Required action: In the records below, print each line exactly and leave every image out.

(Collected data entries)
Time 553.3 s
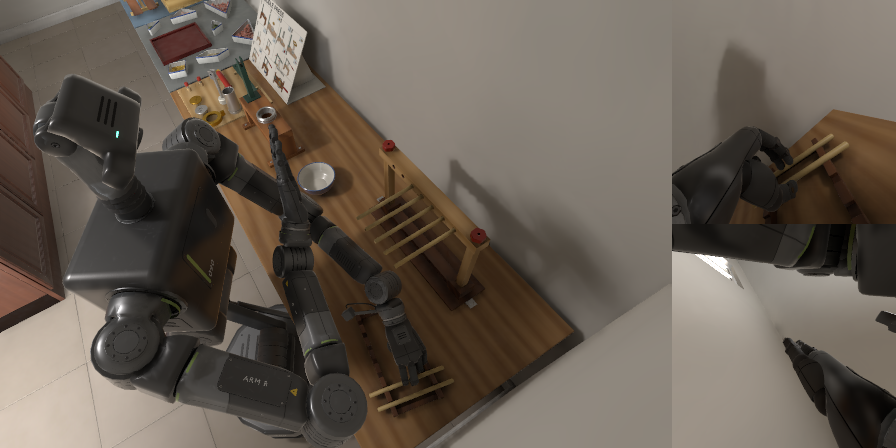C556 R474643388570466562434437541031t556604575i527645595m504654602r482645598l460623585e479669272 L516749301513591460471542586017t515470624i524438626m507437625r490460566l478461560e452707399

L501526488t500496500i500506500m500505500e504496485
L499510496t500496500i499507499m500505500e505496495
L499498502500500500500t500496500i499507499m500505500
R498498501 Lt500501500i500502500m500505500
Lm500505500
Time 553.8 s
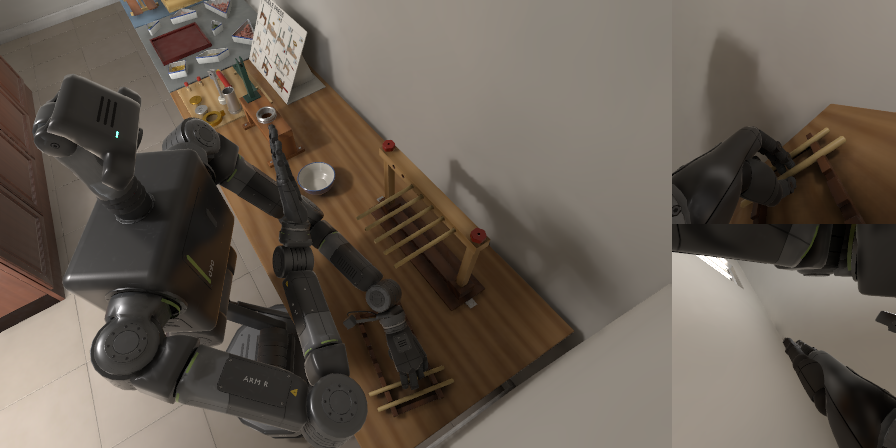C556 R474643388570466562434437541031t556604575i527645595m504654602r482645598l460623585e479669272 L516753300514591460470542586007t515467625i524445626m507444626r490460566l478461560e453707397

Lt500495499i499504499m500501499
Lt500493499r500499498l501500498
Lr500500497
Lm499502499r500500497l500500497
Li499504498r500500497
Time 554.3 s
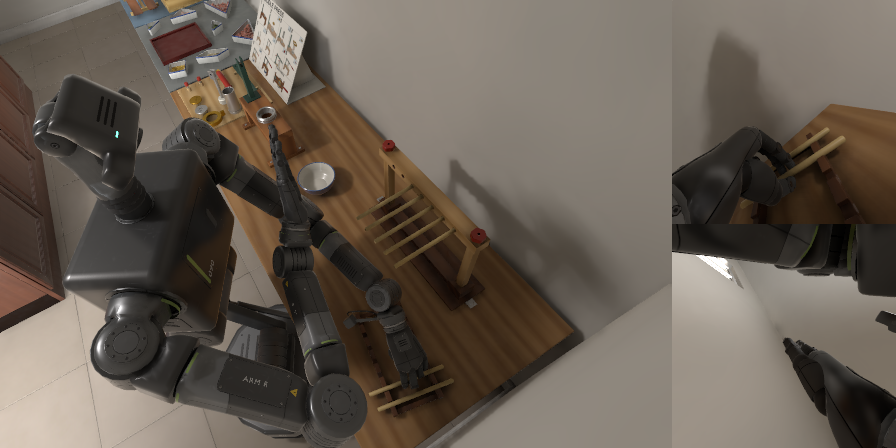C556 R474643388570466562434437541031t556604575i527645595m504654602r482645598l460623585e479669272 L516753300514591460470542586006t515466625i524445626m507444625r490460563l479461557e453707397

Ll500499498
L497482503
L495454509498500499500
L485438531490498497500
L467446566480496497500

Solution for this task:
Time 553.3 s
C556 R474643388570466562434437541031t556604575i527645595m504654602r482645598l460623585e479669272 L516749301513591460471542586017t515470624i524438626m507437625r490460566l478461560e452707399

L501526488t500496500i500506500m500505500e504496485
L499510496t500496500i499507499m500505500e505496495
L499498502500500500500t500496500i499507499m500505500
R498498501 Lt500501500i500502500m500505500
Lm500505500
Time 553.8 s
C556 R474643388570466562434437541031t556604575i527645595m504654602r482645598l460623585e479669272 L516753300514591460470542586007t515467625i524445626m507444626r490460566l478461560e453707397

Lt500495499i499504499m500501499
Lt500493499r500499498l501500498
Lr500500497
Lm499502499r500500497l500500497
Li499504498r500500497
Time 554.3 s
C556 R474643388570466562434437541031t556604575i527645595m504654602r482645598l460623585e479669272 L516753300514591460470542586006t515466625i524445626m507444625r490460563l479461557e453707397

Ll500499498
L497482503
L495454509498500499500
L485438531490498497500
L467446566480496497500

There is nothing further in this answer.